Dernière mise à jour : 3 avr.

Évangile selon saint Jean (Jn 13, 1-15)



L’heure est grave : elle donne le poids de toutes les paroles et des gestes posés auparavant.

L’heure est grave : elle révèle ce qui se jouait dans ces quelques mois de prédication et de ministère de guérison.

L’heure est décisive : on ne pourra plus revenir sur ce qui est dit, effacer ce qu’elle montre.

C’est l’heure des adieux et du testament où s’énonce, en condensé, ce qui a été important durant toute une vie.

 

Au cours du repas qu’il pressent être un des derniers, alors qu’il est pleinement conscient de la gravité – de l’heure – l’évangéliste Saint Jean souligne sa souveraine lucidité -, Jésus se lève de table. Non pour faire un discours, mais pour laver les pieds de ses disciples.

 

Geste insolite et déplacé : il n’était pas dans les attributions du Maître de laver les pieds de ses serviteurs et ce geste de service n’était jamais posé au cours du repas. À l’heure où Jésus devrait prendre les choses en main et se redresser de toute sa stature pour dominer les événements, le voici agenouillé, littéralement aux pieds de ses disciples, dans la position de l’esclave sans droits, sans légitime reconnue.

 

On est à l’heure des choses essentielles : ainsi donc la position du serviteur est, pour Jésus, royale. Le testament, le voici : cette attitude n’est pas indigne du Sauveur : plus : elle accomplit sa vie, sa prédication et ses gestes symboles.

Dans l’agenouillement de Jésus se révèle son être le plus profond, son cœur. Toute la vie de Jésus manifeste que Dieu se plait à hauteur d’homme. Le lavement des pieds nous le montre à ras du sol.

 

Cet abaissement ne constitue donc en rien une déchéance. Nous n’avons pas affaire ici à un Fils dénaturé. Au contraire il est de la nature de Dieu et du Fils bien-aimé de se courber, de se pencher, de s’agenouiller. Le secret de cet abaissement – qui est l’autre mot de l’incarnation – est énoncé par le récit de l’évangéliste : « Ayant aimé les siens qui étaient dans le monde, il les aima jusqu’au bout.

À l’extrême. Extrêmement.

 

L’amour brûlant de Dieu le conduit à toute extrémité : le geste du lavement des pieds est un débordement de ce qui bat au cœur de Dieu.

 

Le geste du Jeudi Saint oblige à faire un déplacement, une pâque. Dieu se met là où on ne l’attendait pas. Il sort du rang et dérange. Il convertit ce qui était déchéance en sacrement de sa grandeur, ce qui était dérisoire en témoin d’éternité. Dieu renversé, accroupi pour dire quelle estime il a de nous et donc quelle estime nous pouvons avoir de nous-mêmes. Le service n’est plus seulement bienveillance, il devient révélation.

 

À la Cène du Jeudi Saint, nous découvrons qu’il n’y a pas d’autre lieu pour rencontrer Dieu que nous mettre dans la position qui est la sienne. Tout souci de l’autre a valeur de révélateur : nous attachant au bien-être de l’autre, secrètement peut-être, mais en vérité, nous nous mettons sur le chemin qui permet de rencontrer Dieu.

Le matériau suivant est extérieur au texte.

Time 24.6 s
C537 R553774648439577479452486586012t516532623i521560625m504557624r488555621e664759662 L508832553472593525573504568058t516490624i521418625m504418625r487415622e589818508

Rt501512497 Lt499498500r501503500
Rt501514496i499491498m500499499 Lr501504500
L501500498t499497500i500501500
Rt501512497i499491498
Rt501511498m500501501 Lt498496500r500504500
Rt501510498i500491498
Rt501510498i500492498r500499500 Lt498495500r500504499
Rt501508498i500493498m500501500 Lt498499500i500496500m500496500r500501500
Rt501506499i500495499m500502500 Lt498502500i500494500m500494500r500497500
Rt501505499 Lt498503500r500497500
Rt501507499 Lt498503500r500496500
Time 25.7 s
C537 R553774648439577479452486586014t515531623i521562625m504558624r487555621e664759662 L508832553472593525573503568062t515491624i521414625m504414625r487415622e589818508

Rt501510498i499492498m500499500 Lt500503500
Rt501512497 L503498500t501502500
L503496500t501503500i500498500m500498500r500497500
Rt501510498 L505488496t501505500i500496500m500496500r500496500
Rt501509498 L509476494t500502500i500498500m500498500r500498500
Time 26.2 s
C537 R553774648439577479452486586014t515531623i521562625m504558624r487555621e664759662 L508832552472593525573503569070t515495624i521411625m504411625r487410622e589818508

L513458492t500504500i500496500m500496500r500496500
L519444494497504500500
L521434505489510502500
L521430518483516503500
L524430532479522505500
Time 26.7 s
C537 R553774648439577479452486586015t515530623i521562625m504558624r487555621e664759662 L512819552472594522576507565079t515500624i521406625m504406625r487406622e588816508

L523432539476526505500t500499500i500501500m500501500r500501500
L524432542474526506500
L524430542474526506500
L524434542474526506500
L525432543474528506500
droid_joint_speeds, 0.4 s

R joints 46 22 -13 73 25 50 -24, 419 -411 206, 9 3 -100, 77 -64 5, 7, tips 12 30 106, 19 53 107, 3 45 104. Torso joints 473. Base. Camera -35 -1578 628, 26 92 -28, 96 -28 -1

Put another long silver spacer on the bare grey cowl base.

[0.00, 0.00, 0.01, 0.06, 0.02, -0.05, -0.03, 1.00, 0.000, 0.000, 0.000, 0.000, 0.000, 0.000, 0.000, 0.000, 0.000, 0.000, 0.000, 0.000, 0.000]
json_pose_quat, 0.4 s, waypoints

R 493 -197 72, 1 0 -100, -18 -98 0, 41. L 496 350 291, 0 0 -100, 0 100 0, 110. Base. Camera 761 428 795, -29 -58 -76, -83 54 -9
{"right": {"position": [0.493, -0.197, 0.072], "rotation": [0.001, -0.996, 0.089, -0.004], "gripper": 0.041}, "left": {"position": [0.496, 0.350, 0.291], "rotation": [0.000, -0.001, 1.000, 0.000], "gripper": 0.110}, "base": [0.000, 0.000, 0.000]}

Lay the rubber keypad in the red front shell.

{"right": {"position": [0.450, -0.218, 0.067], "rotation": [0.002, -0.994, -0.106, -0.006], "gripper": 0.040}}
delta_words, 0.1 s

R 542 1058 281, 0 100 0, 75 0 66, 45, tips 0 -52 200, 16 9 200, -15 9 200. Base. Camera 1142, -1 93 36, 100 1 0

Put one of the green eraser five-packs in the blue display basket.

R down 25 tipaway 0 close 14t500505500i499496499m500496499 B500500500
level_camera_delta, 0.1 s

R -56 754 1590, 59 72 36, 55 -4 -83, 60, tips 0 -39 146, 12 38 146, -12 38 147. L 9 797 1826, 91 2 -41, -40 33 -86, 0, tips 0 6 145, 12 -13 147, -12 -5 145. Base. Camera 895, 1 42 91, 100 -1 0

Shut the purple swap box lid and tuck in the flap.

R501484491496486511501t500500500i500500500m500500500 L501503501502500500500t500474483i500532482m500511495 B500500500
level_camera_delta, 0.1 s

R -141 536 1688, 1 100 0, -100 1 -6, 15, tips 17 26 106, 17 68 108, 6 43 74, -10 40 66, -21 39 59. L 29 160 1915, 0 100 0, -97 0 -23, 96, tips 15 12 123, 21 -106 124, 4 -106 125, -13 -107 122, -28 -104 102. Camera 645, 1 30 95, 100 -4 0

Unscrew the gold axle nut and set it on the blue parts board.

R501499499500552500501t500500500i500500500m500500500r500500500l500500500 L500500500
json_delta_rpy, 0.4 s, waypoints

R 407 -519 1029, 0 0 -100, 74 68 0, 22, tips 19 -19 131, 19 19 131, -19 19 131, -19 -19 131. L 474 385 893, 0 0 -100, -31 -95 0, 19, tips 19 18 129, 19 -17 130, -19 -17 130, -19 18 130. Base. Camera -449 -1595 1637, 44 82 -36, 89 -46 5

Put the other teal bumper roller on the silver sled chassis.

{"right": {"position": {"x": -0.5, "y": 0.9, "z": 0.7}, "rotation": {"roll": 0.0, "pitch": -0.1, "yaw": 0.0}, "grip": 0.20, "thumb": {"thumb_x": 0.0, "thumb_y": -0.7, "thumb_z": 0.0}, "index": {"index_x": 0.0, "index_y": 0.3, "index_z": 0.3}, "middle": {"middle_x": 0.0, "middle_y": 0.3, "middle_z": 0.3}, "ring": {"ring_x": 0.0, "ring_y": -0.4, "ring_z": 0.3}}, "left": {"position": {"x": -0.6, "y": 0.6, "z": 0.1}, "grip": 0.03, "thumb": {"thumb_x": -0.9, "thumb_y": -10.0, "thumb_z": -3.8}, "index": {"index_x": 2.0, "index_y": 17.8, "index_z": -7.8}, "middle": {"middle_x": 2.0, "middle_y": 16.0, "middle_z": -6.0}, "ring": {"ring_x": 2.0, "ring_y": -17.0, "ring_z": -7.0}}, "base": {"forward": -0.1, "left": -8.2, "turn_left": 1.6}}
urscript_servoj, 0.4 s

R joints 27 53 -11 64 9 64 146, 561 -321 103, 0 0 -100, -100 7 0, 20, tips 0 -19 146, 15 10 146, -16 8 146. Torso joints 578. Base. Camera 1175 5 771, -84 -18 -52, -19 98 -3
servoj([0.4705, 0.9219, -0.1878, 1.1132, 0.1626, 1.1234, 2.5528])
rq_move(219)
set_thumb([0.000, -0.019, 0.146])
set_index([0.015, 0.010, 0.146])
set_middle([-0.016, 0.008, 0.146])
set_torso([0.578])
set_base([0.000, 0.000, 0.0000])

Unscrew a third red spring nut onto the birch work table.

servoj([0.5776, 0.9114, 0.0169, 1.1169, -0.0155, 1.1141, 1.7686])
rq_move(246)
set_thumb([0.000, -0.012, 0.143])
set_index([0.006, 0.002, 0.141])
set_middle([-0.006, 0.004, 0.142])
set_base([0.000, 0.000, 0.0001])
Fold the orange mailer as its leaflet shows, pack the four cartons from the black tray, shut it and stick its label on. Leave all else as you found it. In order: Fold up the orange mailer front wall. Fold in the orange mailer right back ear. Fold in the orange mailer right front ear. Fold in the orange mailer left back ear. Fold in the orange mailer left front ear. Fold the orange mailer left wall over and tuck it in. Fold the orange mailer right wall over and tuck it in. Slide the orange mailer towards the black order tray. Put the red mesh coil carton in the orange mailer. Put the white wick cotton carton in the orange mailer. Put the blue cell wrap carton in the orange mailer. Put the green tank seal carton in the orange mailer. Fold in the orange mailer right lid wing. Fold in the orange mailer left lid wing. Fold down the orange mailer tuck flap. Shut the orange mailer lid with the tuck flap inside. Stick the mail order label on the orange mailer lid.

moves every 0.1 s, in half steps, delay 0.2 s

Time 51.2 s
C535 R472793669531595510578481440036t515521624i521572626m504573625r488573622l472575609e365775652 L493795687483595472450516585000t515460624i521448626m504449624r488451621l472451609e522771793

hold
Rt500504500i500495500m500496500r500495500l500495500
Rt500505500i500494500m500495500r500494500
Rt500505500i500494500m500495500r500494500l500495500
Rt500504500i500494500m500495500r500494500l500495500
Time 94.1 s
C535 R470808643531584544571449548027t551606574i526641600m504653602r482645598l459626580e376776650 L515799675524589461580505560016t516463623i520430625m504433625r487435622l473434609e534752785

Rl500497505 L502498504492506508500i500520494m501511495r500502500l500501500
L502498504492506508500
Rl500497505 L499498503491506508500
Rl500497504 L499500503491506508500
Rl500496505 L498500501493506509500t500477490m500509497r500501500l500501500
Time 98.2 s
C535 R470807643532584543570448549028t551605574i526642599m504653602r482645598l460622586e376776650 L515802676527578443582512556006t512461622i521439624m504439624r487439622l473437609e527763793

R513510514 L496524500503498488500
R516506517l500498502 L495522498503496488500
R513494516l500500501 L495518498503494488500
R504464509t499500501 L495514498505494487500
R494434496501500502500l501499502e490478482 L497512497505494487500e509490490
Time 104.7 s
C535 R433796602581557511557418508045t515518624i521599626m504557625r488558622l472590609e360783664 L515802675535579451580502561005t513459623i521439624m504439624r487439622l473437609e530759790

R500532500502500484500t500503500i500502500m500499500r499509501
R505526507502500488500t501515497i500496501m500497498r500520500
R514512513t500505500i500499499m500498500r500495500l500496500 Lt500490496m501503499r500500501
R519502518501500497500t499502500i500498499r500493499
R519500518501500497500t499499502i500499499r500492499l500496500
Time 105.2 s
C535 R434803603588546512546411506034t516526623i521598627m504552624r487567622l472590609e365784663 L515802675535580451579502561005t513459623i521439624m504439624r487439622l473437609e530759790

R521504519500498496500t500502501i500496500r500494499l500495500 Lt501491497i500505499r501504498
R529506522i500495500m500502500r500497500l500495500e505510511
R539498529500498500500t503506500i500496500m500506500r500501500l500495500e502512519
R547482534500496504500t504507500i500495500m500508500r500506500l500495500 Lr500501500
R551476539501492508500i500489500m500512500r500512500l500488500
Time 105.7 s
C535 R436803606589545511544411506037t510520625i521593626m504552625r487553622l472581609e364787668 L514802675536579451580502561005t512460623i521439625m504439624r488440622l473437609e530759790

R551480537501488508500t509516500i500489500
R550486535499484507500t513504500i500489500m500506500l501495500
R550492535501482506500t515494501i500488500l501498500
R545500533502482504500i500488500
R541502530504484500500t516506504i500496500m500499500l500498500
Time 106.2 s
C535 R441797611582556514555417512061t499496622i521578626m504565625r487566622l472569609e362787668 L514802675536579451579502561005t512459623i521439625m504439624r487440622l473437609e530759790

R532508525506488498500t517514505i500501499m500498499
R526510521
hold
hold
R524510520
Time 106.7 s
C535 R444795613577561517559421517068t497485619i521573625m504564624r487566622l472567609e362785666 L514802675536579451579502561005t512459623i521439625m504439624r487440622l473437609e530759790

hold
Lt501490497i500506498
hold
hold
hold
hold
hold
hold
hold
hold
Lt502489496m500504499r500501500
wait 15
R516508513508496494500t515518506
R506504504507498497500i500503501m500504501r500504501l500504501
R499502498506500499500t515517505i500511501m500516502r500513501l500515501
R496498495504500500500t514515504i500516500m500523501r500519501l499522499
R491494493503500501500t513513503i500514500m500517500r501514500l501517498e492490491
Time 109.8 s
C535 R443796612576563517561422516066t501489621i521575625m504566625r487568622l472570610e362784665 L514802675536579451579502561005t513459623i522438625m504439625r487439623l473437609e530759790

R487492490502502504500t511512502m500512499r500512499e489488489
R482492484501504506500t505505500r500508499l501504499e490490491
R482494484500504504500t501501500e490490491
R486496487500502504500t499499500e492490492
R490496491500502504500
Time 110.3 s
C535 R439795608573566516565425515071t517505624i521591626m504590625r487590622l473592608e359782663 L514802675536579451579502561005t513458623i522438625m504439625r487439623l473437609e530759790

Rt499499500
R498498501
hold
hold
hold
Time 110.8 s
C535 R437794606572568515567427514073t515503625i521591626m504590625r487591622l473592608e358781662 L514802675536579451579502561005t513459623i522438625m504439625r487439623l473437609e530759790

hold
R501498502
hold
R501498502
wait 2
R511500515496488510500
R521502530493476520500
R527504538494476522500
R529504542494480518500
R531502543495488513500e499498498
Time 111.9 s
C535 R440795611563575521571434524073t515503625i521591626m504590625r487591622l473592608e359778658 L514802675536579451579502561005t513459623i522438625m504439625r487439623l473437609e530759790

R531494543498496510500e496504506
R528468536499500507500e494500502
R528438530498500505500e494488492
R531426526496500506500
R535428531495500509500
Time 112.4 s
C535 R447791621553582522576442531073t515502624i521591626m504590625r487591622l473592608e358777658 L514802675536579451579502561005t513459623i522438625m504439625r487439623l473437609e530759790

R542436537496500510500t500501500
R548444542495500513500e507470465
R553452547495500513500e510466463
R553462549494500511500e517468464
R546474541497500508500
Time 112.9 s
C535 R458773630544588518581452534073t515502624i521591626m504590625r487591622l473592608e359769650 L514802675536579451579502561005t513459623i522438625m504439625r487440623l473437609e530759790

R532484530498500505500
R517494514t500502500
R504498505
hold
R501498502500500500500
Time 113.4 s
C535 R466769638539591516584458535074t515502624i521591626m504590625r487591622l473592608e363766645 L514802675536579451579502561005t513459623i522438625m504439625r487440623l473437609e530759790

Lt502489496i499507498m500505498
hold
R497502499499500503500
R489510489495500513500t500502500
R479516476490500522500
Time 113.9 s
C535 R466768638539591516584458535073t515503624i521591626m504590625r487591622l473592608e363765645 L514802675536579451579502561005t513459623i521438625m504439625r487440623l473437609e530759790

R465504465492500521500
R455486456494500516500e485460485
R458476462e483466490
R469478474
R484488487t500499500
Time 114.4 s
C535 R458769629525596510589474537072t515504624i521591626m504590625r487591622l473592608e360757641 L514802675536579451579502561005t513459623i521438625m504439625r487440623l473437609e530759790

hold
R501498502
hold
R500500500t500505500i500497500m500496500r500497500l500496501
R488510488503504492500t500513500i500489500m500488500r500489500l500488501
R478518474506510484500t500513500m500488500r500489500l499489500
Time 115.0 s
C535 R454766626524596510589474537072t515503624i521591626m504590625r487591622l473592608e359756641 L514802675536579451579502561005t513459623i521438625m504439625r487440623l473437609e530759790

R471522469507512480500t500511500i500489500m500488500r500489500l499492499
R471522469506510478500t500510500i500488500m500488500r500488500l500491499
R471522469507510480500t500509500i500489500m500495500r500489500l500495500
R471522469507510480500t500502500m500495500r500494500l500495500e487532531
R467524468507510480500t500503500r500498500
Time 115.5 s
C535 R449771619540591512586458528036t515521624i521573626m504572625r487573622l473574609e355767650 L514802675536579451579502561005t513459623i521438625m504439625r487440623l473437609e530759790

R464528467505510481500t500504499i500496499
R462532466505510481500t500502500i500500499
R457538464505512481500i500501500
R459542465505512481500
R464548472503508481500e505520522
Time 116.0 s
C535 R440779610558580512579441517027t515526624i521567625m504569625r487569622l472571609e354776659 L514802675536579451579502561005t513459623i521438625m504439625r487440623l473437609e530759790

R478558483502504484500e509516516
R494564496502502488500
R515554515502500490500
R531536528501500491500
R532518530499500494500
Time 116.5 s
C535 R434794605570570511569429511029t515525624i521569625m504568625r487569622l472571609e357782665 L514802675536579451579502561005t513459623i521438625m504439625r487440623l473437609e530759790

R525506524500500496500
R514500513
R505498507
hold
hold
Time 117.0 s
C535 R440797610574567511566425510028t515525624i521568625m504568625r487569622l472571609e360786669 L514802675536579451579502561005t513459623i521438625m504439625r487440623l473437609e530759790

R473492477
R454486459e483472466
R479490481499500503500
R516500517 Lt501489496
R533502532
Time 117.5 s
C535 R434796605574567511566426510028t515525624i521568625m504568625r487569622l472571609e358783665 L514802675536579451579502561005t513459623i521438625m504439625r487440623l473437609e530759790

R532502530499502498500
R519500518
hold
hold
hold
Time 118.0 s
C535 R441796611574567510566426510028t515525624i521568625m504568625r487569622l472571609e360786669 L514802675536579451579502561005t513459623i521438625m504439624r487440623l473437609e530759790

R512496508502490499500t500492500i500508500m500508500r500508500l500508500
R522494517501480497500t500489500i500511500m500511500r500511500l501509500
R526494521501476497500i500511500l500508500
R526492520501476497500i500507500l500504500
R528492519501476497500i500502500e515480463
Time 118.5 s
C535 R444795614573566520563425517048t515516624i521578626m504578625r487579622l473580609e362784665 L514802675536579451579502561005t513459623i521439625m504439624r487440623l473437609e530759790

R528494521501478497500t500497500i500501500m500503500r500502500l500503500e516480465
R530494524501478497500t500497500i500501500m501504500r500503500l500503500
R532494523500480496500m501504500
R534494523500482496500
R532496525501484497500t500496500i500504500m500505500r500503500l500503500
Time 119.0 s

Depuis le soir du repas d’adieu, le service, tout service de l’homme a une portée théologique : il parle Dieu (comme on parle une langue).

 

À la table du dernier repas, nous recevons la parole révélante du service, nous recevons aussi le testament qui est notre règle de vie.

 

« Si moi, le Seigneur et le Maître, je vous ai lavés les pieds, vous aussi, vous devez vous laver les pieds les uns aux autres, pour que vous fassiez, vous aussi, comme j’ai fait pour vous »

Le service de tout ce qui est humain en l’homme mesure l’incidence du message évangélique : il est déjà jugement.

 

À l’endroit exact où les autres évangélistes attestent la présence de Jésus aux siens jusqu’à la fin des temps en faisant mémoire des paroles d’adieu prononcées sur le pain rompu et la couche échangée. Saint Jean fait, lui, mémoire du lavement des pieds. Il n’y a pas d’autre sacrement de la présence du Seigneur que le geste du serviteur. Il n’y a d’autre consécration que celle d’une vie aimante.